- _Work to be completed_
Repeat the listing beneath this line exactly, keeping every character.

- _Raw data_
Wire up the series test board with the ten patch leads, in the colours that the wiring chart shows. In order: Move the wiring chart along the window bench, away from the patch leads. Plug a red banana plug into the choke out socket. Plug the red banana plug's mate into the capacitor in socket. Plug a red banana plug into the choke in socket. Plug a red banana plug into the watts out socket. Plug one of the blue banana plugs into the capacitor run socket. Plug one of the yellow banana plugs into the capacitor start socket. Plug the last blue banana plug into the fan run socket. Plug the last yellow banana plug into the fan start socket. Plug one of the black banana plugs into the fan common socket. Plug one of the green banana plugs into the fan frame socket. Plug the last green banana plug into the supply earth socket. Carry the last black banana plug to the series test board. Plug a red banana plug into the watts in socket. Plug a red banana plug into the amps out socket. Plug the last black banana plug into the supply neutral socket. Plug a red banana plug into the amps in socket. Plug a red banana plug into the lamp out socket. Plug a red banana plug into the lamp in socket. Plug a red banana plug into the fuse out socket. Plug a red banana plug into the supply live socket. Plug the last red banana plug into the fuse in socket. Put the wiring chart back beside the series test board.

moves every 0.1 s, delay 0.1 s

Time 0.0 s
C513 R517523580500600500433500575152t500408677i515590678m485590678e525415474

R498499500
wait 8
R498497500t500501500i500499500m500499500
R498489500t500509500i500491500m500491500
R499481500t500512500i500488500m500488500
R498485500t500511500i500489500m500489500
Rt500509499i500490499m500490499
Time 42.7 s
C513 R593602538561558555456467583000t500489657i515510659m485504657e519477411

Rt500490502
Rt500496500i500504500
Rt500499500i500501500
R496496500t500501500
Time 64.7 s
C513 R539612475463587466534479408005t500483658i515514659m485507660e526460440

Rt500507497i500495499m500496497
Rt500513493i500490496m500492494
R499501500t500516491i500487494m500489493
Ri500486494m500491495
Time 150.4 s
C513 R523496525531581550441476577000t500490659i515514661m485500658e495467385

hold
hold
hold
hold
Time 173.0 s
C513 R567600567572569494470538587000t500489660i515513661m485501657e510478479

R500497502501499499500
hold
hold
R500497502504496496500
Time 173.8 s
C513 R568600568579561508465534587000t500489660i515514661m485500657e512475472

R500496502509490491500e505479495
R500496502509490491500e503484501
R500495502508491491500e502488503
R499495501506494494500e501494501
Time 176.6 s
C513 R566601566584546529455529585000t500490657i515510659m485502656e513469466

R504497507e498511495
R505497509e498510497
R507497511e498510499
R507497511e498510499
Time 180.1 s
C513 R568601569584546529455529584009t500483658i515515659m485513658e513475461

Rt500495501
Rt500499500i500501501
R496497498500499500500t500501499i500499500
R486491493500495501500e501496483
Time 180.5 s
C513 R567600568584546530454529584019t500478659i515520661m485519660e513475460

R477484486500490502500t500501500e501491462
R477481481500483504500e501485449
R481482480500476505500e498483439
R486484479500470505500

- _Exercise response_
Wire up the series test board with the ten patch leads, in the colours that the wiring chart shows. In order: Move the wiring chart along the window bench, away from the patch leads. Plug a red banana plug into the choke out socket. Plug the red banana plug's mate into the capacitor in socket. Plug a red banana plug into the choke in socket. Plug a red banana plug into the watts out socket. Plug one of the blue banana plugs into the capacitor run socket. Plug one of the yellow banana plugs into the capacitor start socket. Plug the last blue banana plug into the fan run socket. Plug the last yellow banana plug into the fan start socket. Plug one of the black banana plugs into the fan common socket. Plug one of the green banana plugs into the fan frame socket. Plug the last green banana plug into the supply earth socket. Carry the last black banana plug to the series test board. Plug a red banana plug into the watts in socket. Plug a red banana plug into the amps out socket. Plug the last black banana plug into the supply neutral socket. Plug a red banana plug into the amps in socket. Plug a red banana plug into the lamp out socket. Plug a red banana plug into the lamp in socket. Plug a red banana plug into the fuse out socket. Plug a red banana plug into the supply live socket. Plug the last red banana plug into the fuse in socket. Put the wiring chart back beside the series test board.

moves every 0.1 s, delay 0.1 s

Time 0.0 s
C513 R517523580500600500433500575152t500408677i515590678m485590678e525415474

R498499500
wait 8
R498497500t500501500i500499500m500499500
R498489500t500509500i500491500m500491500
R499481500t500512500i500488500m500488500
R498485500t500511500i500489500m500489500
Rt500509499i500490499m500490499
Time 42.7 s
C513 R593602538561558555456467583000t500489657i515510659m485504657e519477411

Rt500490502
Rt500496500i500504500
Rt500499500i500501500
R496496500t500501500
Time 64.7 s
C513 R539612475463587466534479408005t500483658i515514659m485507660e526460440

Rt500507497i500495499m500496497
Rt500513493i500490496m500492494
R499501500t500516491i500487494m500489493
Ri500486494m500491495
Time 150.4 s
C513 R523496525531581550441476577000t500490659i515514661m485500658e495467385

hold
hold
hold
hold
Time 173.0 s
C513 R567600567572569494470538587000t500489660i515513661m485501657e510478479

R500497502501499499500
hold
hold
R500497502504496496500
Time 173.8 s
C513 R568600568579561508465534587000t500489660i515514661m485500657e512475472

R500496502509490491500e505479495
R500496502509490491500e503484501
R500495502508491491500e502488503
R499495501506494494500e501494501
Time 176.6 s
C513 R566601566584546529455529585000t500490657i515510659m485502656e513469466

R504497507e498511495
R505497509e498510497
R507497511e498510499
R507497511e498510499
Time 180.1 s
C513 R568601569584546529455529584009t500483658i515515659m485513658e513475461

Rt500495501
Rt500499500i500501501
R496497498500499500500t500501499i500499500
R486491493500495501500e501496483
Time 180.5 s
C513 R567600568584546530454529584019t500478659i515520661m485519660e513475460

R477484486500490502500t500501500e501491462
R477481481500483504500e501485449
R481482480500476505500e498483439
R486484479500470505500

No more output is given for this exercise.